HoHoHo
When I played with stacked dipoles, and if I remember correctly, the length of the segments contributed to the gain of the system. As the gain grew, the antenna became more 'focused' and narrowed the ...ahem... beam which raised the sensitivity in terms of distant location. I used this antenna on my ceiling for TV and had problems with one of them stations that was further that 80 miles. I could make the antenna segments longer which would pickup that far station, but then the other closer ones would become noisy. I did this in 1/4 wave, then 1/2 wave and finally full wave. Full wave would get the far one but not the local, 1/2 would get all with noise, and 1/4 wave would get the local ones but not the far one. I couldn't get those dang TV stations to move their antennas in a line as they liked them spread out at about a 30 degree angle from where I was.
Does this apply to the element that sticks up in a cantenna? If we make a full wave element, does the gain grow along with the element length as we do the 1/4 multiples? We would also have to move the element the 1/4 multipler from the back of that antenna also wouldn't we? If this is correct, this would help in dem long distance squirts wouldn't it? I know that it would be harder to aim, but manageable.

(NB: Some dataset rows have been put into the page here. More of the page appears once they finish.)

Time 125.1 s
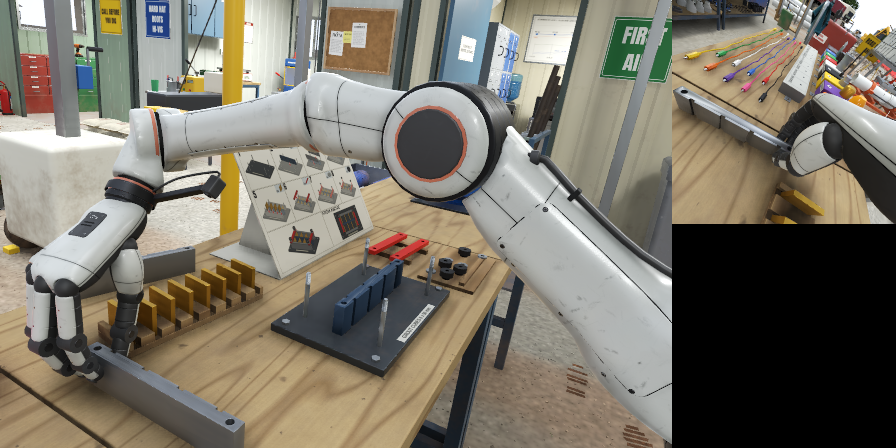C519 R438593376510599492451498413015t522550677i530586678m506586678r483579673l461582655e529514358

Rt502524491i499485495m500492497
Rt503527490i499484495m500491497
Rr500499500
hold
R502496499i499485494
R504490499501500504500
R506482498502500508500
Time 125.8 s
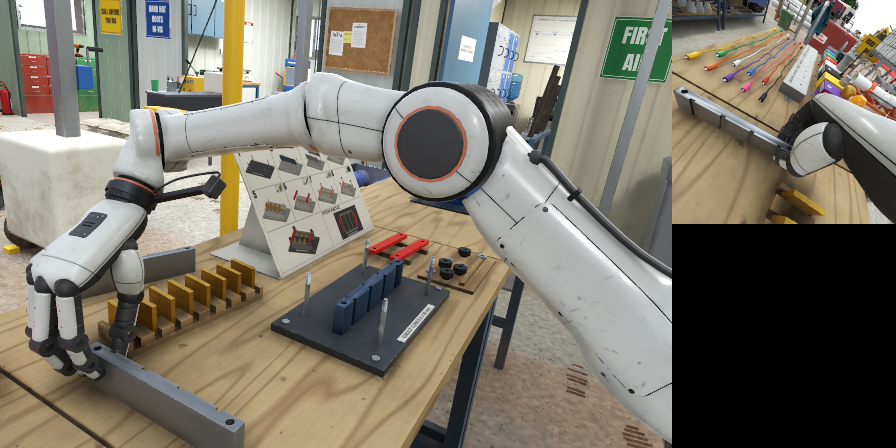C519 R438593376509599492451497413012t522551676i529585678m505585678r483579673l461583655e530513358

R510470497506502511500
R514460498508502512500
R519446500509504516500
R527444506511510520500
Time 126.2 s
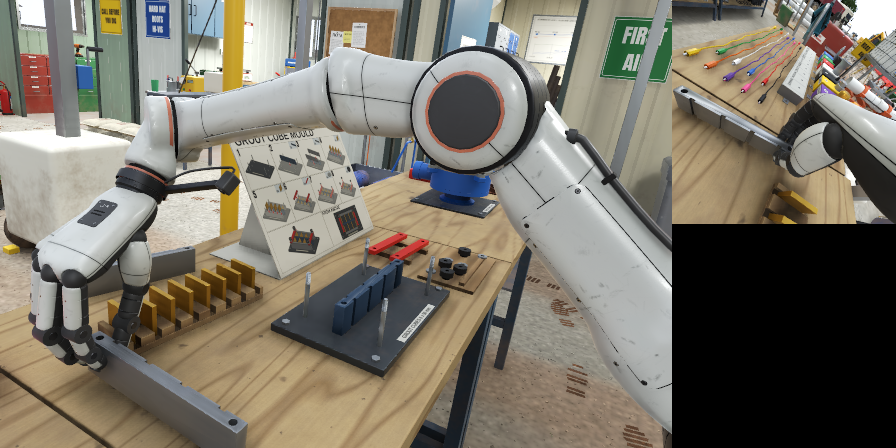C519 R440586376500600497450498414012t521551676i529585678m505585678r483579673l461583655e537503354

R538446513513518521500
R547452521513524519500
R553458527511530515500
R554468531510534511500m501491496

Sorry, just Sat ramblings...
Oh, and just cause you all are so informative, I thought that I would share this with ya:
The .gov showed up with the police at my doorstep claiming that I was stealing cable. Apparently the cable installer guy that forced his way into my house a few weeks before and into the living room; had a look at the 23ga wire on the ceiling and thought that I was stealing cable and reported it. Could have been because I realized that he did this and got by my kid, and when I finaly got my wits, grabbed him and threw him through the door. Bounced then skidded on the sidewalk! Definently a guy with a ID ten T problem. Laughed about that one for a long time.... hmmm still do.